# Project 2

> **NIH NIH U19** · WASHINGTON UNIVERSITY · 2024 · $699,043

## Abstract

PROJECT ABSTRACT – PROJECT 2
SARS-CoV-2 and influenza A viruses are human pathogens with broad geographic range that cause pandemics
and jeopardize human health. While the rapid deployment of vaccines against COVID-19 and annual campaigns
with seasonally-matched inactivated, intramuscularly-delivered influenza vaccines have saved millions of human
lives, it has become increasingly apparent that intramuscularly-delivered vaccines do not effectively induce
mucosal immunity in the respiratory tract, which in theory, could better limit virus infection or transmission at the
portal of entry or egress. Although vaccination of antigen-naïve populations provides benefit against SARS-CoV-
2 infection, the impacts of intramuscular boosting on protection from infection by recent circulating strains has
been less impressive, in part due to the effects of immune imprinting.

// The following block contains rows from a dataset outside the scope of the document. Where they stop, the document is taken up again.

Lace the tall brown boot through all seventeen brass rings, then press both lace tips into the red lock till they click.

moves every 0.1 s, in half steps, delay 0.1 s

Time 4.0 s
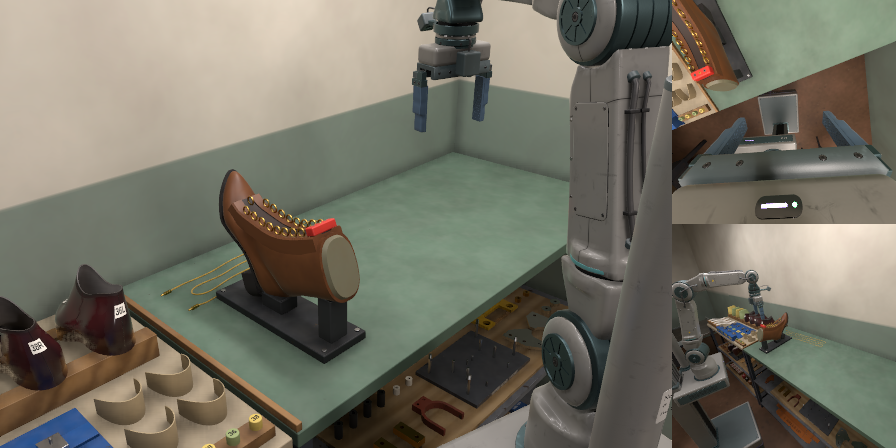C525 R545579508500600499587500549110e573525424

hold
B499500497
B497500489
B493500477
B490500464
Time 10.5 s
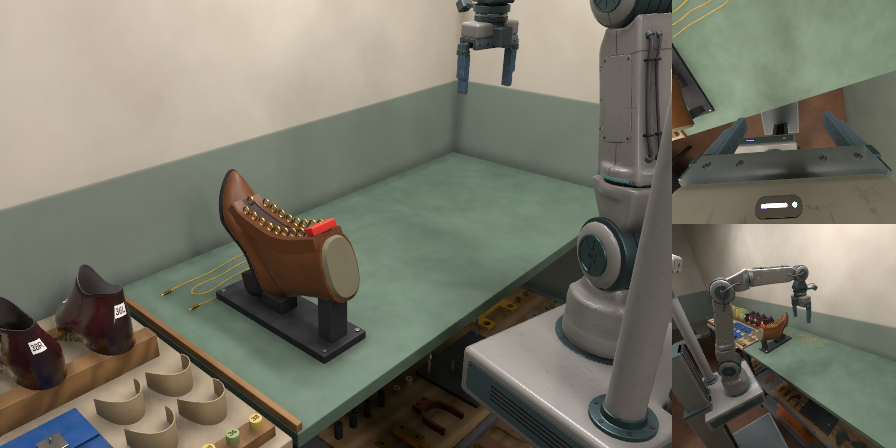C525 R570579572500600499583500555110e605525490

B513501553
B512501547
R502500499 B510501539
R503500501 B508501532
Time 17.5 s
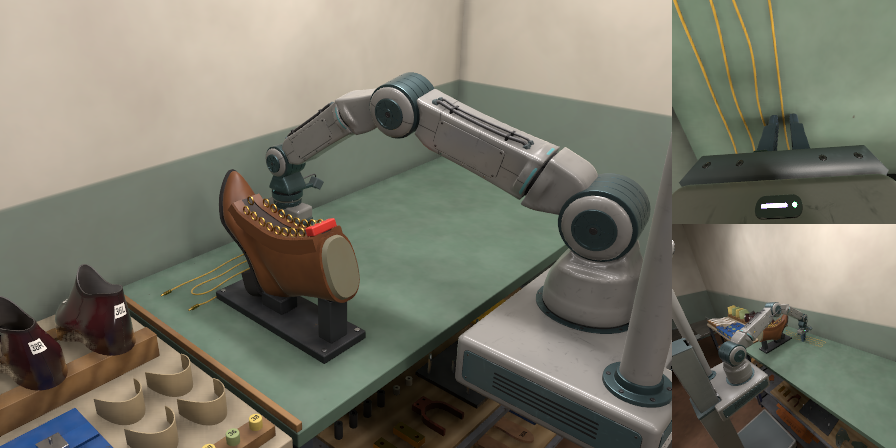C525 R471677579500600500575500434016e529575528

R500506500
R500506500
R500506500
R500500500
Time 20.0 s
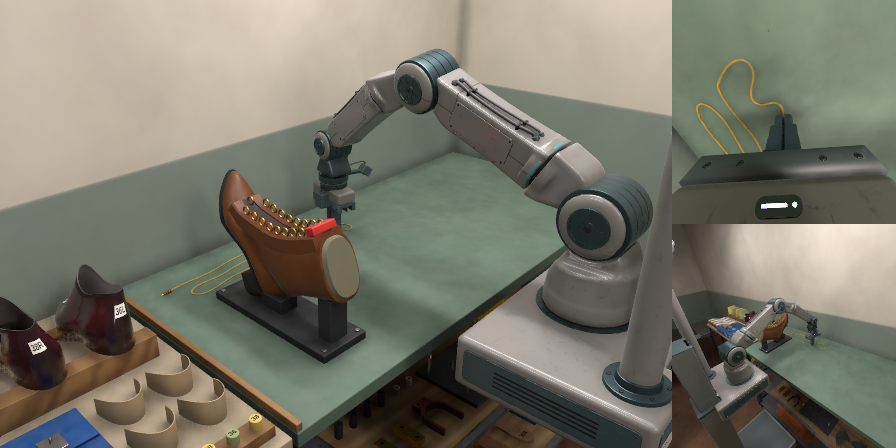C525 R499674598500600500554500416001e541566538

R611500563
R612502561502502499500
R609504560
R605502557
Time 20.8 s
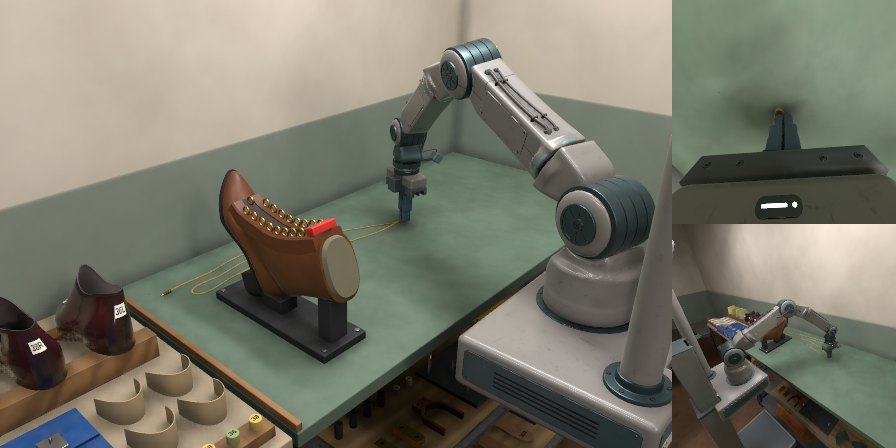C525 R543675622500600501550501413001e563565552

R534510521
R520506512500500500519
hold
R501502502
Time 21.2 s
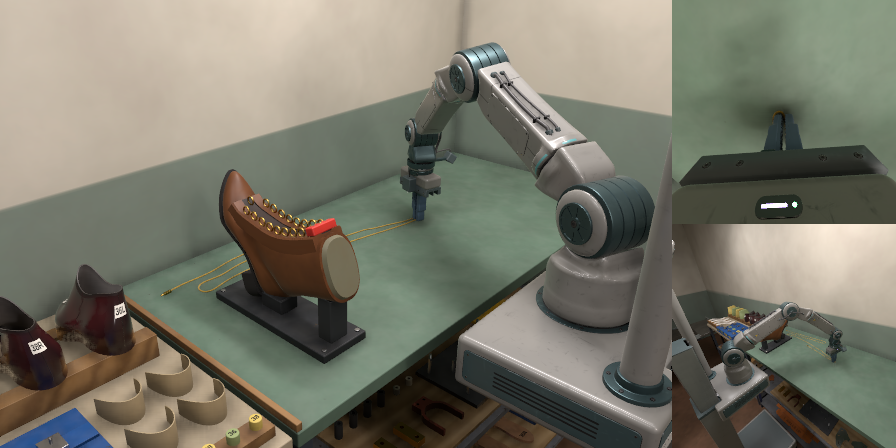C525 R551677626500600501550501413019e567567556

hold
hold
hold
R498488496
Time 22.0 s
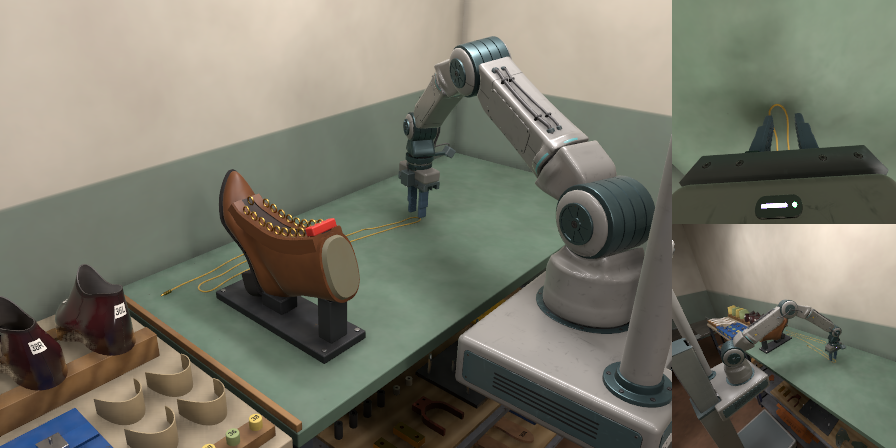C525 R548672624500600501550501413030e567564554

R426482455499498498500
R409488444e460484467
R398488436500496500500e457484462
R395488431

In Project 2 of this CCHI, we hypothesize
that viral infection in the context of prior recent vaccination induces mucosal immune responses that functionally
differ from those after infection or vaccination alone in the levels and types of cross-neutralizing and Fc effector
functions of antibodies (Abs), and cross-reactive T cell responses. Project 2 will address key knowledge gaps
as to the functional quality of infection- and vaccine-induced systemic and mucosal immunity. To achieve these
goals, we will utilize ongoing human natural history cohorts of infected and vaccinated adults with unique clinical
samples to study how vaccination impacts qualitative and quantitative systemic and mucosal antibody, B and T
cell responses, and Fc effector functions seen after SARS-CoV-2 or IAV infection. We also will utilize samples
from a unique influenza A virus human challenge cohort to assess how recent immunization with a quadrivalent
influenza vaccine (Flucelvax®) modulates induction of mucosal immunity and control of infection. Our innovative
studies on SARS-CoV-2 and influenza infection and vaccination will provide new information on human immune
responses and inform evaluation of new mucosal vaccines targeting the human respiratory tract.

## Key facts

- **NIH application ID:** 10824580
- **Project number:** 1U19AI181103-01
- **Recipient organization:** WASHINGTON UNIVERSITY
- **Principal Investigator:** Michael S Diamond
- **Activity code:** U19 (R01, R21, SBIR, etc.)
- **Funding institute:** NIH
- **Fiscal year:** 2024
- **Award amount:** $699,043
- **Award type:** 1
- **Project period:** 2024-09-04 → 2029-06-30

## Primary source

NIH RePORTER: https://reporter.nih.gov/project-details/10824580

## Citation

> US National Institutes of Health, RePORTER application 10824580, Project 2 (1U19AI181103-01). Retrieved via AI Analytics 2026-05-24 from https://api.ai-analytics.org/grant/nih/10824580. Licensed CC0.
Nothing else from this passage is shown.